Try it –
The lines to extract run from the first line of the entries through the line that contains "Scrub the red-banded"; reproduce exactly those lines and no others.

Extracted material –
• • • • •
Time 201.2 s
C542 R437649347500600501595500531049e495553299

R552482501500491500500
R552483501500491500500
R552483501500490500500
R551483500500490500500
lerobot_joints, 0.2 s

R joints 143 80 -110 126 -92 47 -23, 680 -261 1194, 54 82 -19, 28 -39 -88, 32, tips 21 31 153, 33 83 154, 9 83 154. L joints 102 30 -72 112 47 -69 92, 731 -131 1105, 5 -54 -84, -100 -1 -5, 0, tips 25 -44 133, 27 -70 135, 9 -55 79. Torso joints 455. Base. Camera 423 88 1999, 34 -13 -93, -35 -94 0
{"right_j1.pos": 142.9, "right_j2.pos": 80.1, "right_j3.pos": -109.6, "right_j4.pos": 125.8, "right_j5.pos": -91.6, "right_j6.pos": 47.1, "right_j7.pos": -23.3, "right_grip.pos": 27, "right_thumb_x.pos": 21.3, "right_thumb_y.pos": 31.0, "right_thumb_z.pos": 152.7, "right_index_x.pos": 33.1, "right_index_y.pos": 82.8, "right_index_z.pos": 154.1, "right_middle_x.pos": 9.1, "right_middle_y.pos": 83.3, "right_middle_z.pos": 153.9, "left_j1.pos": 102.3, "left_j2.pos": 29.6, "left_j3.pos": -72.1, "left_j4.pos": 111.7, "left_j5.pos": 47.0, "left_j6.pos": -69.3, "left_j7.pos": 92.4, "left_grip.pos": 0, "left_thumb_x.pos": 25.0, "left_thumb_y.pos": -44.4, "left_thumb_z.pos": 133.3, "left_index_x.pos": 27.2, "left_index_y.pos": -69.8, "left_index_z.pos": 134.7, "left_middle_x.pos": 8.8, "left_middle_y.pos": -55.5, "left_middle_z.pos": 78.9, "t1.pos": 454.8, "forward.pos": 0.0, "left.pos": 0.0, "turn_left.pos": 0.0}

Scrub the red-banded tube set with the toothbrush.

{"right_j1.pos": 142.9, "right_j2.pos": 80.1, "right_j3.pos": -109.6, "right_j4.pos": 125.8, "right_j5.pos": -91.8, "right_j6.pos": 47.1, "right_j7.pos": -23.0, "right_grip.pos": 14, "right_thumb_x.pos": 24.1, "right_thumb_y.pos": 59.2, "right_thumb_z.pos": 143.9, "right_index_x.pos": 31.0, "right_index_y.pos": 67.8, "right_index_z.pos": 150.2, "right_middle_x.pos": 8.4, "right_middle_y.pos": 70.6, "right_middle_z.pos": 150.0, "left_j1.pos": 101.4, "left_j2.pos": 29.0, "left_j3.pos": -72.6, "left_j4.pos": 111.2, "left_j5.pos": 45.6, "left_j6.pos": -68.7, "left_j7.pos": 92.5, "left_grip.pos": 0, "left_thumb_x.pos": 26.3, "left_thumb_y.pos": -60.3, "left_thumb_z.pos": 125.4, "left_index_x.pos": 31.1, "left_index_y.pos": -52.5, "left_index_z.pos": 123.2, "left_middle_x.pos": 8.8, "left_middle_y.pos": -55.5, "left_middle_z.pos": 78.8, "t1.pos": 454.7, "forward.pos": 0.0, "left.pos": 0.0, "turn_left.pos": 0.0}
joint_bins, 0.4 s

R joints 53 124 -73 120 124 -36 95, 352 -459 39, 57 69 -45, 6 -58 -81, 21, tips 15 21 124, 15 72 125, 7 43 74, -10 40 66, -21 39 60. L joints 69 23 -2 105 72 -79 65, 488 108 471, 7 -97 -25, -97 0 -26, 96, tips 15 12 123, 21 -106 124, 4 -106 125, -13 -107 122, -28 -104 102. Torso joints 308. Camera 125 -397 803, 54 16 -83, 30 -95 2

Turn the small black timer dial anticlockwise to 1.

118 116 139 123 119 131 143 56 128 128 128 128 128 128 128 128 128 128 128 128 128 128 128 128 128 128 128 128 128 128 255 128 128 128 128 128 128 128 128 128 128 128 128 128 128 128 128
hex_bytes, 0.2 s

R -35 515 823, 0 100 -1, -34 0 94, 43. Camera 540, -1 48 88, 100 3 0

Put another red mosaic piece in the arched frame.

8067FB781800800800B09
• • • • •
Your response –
Time 201.2 s
C542 R437649347500600501595500531049e495553299

R552482501500491500500
R552483501500491500500
R552483501500490500500
R551483500500490500500
lerobot_joints, 0.2 s

R joints 143 80 -110 126 -92 47 -23, 680 -261 1194, 54 82 -19, 28 -39 -88, 32, tips 21 31 153, 33 83 154, 9 83 154. L joints 102 30 -72 112 47 -69 92, 731 -131 1105, 5 -54 -84, -100 -1 -5, 0, tips 25 -44 133, 27 -70 135, 9 -55 79. Torso joints 455. Base. Camera 423 88 1999, 34 -13 -93, -35 -94 0
{"right_j1.pos": 142.9, "right_j2.pos": 80.1, "right_j3.pos": -109.6, "right_j4.pos": 125.8, "right_j5.pos": -91.6, "right_j6.pos": 47.1, "right_j7.pos": -23.3, "right_grip.pos": 27, "right_thumb_x.pos": 21.3, "right_thumb_y.pos": 31.0, "right_thumb_z.pos": 152.7, "right_index_x.pos": 33.1, "right_index_y.pos": 82.8, "right_index_z.pos": 154.1, "right_middle_x.pos": 9.1, "right_middle_y.pos": 83.3, "right_middle_z.pos": 153.9, "left_j1.pos": 102.3, "left_j2.pos": 29.6, "left_j3.pos": -72.1, "left_j4.pos": 111.7, "left_j5.pos": 47.0, "left_j6.pos": -69.3, "left_j7.pos": 92.4, "left_grip.pos": 0, "left_thumb_x.pos": 25.0, "left_thumb_y.pos": -44.4, "left_thumb_z.pos": 133.3, "left_index_x.pos": 27.2, "left_index_y.pos": -69.8, "left_index_z.pos": 134.7, "left_middle_x.pos": 8.8, "left_middle_y.pos": -55.5, "left_middle_z.pos": 78.9, "t1.pos": 454.8, "forward.pos": 0.0, "left.pos": 0.0, "turn_left.pos": 0.0}

Scrub the red-banded tube set with the toothbrush.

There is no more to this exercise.